II. Appellate Jurisdiction

1. Procedural History of the Motion to Dismiss Appeal

[1] As filed, this Court has no jurisdiction to consider the merits of defendant’s first appeal, which was dismissed by the DHC. As filed, this Court would have jurisdiction only to consider defendant’s second appeal, the denial of defendant’s motion for relief from the order dismissing the first appeal. Were the Court in the second appeal to reverse the DHC’s denial of the order granting relief, then defendant would have to begin again with his initial appeal.

In examining the merits of the second appeal, the record shows the following facts. Defendant’s counsel contacted the court reporter to prepare the transcript in a timely manner. After time had elapsed, the court reporter informed counsel that the transcript had not been sent because payment had not yet been receiyed. Payment for the transcripts was previously arranged with a third-party insurer. The insurer admitted it failed to make prompt payment, despite instructions from counsel to the contrary.

The chair of the DHC concluded that dismissal of defendiant’s appeal was appropriate according to Rule 25(a):

Motions to dismiss shall be supported by affidavits or certified copies of docket entries which show the failure- to take timely action or otherwise perfect the appeal, and shall be allowed unless compliance or a waiver thereof is shown on the record, or unless the appellee shall consent to action out of time, or unless the court for good cause shall permit the action to be taken out of time.

N.C. R. App. P. 25(a) (2007) (emphasis added). In his motion filed 11 August 2008, defendant argued that good cause exists to afford relief from the order dismissing the complaint and to extend the time to file the transcript. Plaintiff’s brief does not address defendant’s good cause argument. We agree that good cause existed to allow the transcript to be filed out of time. Unfortunately, at the time the request was made, the DHC had already dismissed the appeal.

Defendant also requested DHC relief from dismissal pursuant to Rule 60(b) of the North Carolina Rules of Civil Procedure. The basis for the 60(b) motion included excusable neglect in that defendant’s *269counsel did not receive notice of plaintiff’s motion to dismiss appeal or the affidavits supporting dismissal until after the 5 August 2008 Order Dismissing Appeal was granted. Counsel had returned from vacation to find the relevant documents awaiting him. Defendant’s counsel has acknowledged full responsibility in the matter. Nonetheless, defendant contends these events deprived him of a notice and hearing.

The DHC filed its order on 11 September 2008, whereby it “neither allowed nor denied” defendant’s motion, for lack of jurisdiction.

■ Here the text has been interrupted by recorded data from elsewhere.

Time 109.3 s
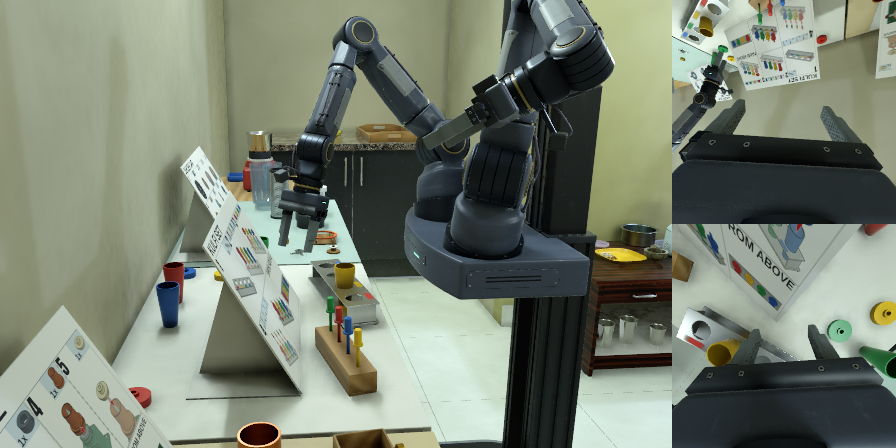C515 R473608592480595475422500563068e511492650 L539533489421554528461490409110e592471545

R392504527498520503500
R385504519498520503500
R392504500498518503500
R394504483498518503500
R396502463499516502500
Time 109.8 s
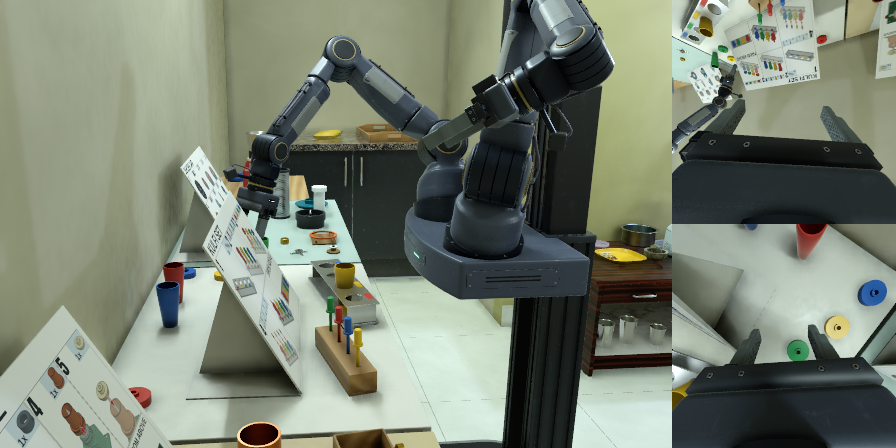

Conclusions of law set forth in the order stated that defendant’s notice of appeal on 8 May 2008 deprived the DHC of jurisdiction to allow or deny his Rule 60(b) motion. Pursuant to Talbert v. Mauney, 80 N.C. App. 477, 478-79, 343 S.E.2d 5, 7-8 (1986), however, the DHC also stipulated in its order that it would have otherwise allowed defendant’s motion.

2. Appellate Review

We affirm the DHC’s conclusion that it lacked jurisdiction to rule upon defendant’s Rule 60(b) motion. “The trial court does not have jurisdiction ... to rule on motions pursuant to Rule 60(b) where such motion is made after the notice of appeal has been given.” York v. Taylor, 79 N.C. App. 653, 655, 339 S.E.2d 830, 831 (1986). We note that no motion for relief was filed with this Court; however, we are guided by the following principle. “The imperative to correct fundamental error, however, may necessitate appellate review of the merits despite the occurrence of default.” Dogwood Dev. & Mgmt. Co., LLC v. White Oak Transp. Co., 362 N.C. 191, 196, 657 S.E.2d 361, 364 (2008).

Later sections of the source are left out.